The EU: The real sick man of Europe?

Vienna_2011_2_468x115 Therese Kaufmann, Ivan Krastev, Claus Offe, Sonja Puntscher-Riekmann,and Martin M. Simecka in Eurozine:

Therese Kaufmann: Martin Simecka, you once said that the biggest political moment for Slovakia was not 1989 but 1998, referring to a moment in Slovakian political history when the nationalist authoritarian government of Vladimir Meciar fell. You have also said that this political change was the result of a combined effort of many different groups in Slovak society: intellectuals, NGOs, media, politicians and diplomats. What is necessary for political transformation? Can Europe learn something from the Slovakian experience?

Martin Simecka: Sometimes I feel like an expert not on integration but on disintegration. I was part of the movement that brought about the disintegration of the communist empire in 1989; then I was a very sad witness to the disintegration of Czechoslovakia in 1992; and then again of a much happier event, the disintegration of Meciar's authoritarian regime in 1998. What I have learned from all this is that it's all about ideas. The communist system collapsed because it no longer had an idea of its own future. Czechoslovakia dissolved because it didn't believe in its own future. Meciar fell because society believed in ideas that were stronger and more powerful than that of his regime.
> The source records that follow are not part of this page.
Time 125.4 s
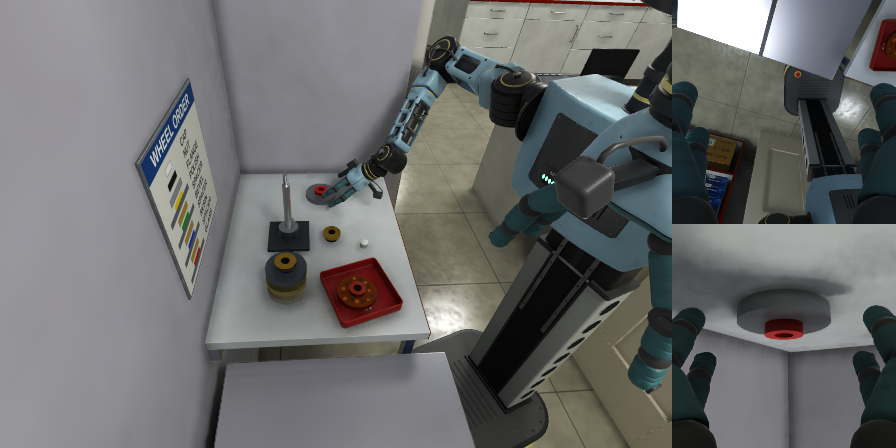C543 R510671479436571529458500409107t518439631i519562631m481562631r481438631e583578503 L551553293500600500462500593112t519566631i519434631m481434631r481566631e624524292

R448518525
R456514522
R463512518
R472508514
In 1998 it was not only about getting rid of Meciar, it was also about becoming a part of the European Union. There was a vision for the country.
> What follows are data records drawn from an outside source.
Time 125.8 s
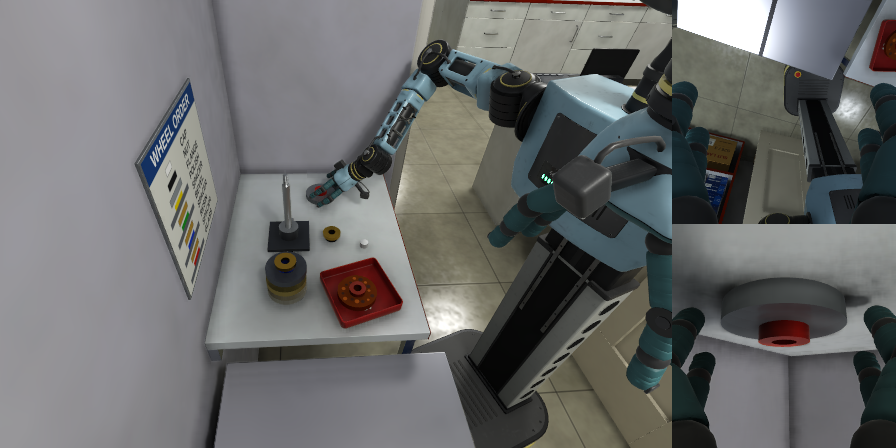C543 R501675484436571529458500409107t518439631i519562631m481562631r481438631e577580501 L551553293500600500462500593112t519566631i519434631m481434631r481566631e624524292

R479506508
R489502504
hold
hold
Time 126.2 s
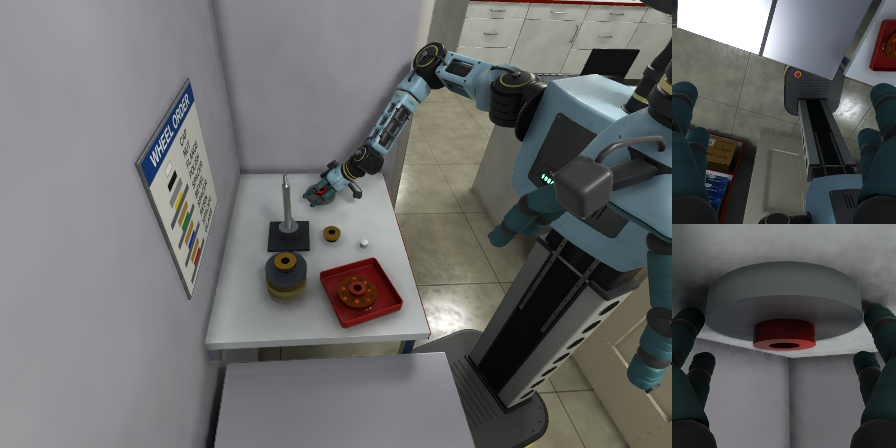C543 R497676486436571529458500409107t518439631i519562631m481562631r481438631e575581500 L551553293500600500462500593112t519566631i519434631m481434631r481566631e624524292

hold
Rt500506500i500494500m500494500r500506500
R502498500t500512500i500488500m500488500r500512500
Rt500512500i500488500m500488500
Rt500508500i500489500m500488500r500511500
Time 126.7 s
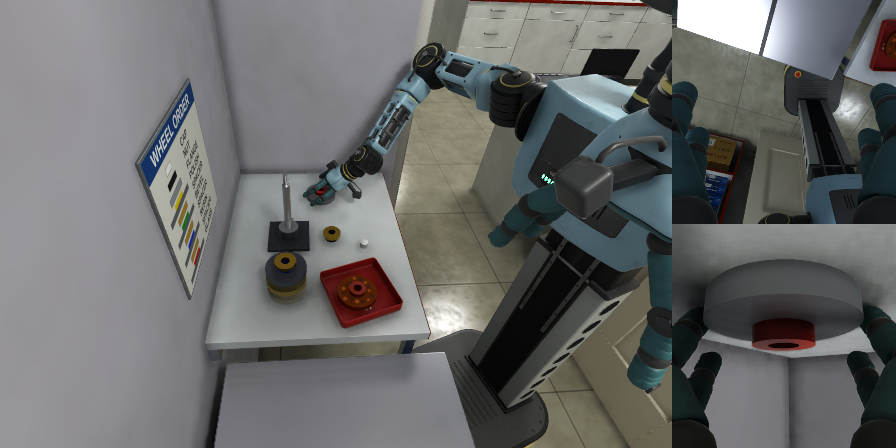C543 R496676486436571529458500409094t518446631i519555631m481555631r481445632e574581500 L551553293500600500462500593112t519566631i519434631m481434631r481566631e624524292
The current problem with the EU has to do with ideas. The idea of European integration has been driven by the past; by the horrors of WWII, by the Holocaust, by a long history of conflict. Today, the idea of the EU is instead driven by the future – but in a bad sense. If previously it was fear of repeating the past that pushed European integration forward and furthered peace and prosperity, today European policies are driven by fear of the future. We are afraid of increasing migration, of the consequences of the financial crisis. The future is not something that we believe in; we are afraid of it.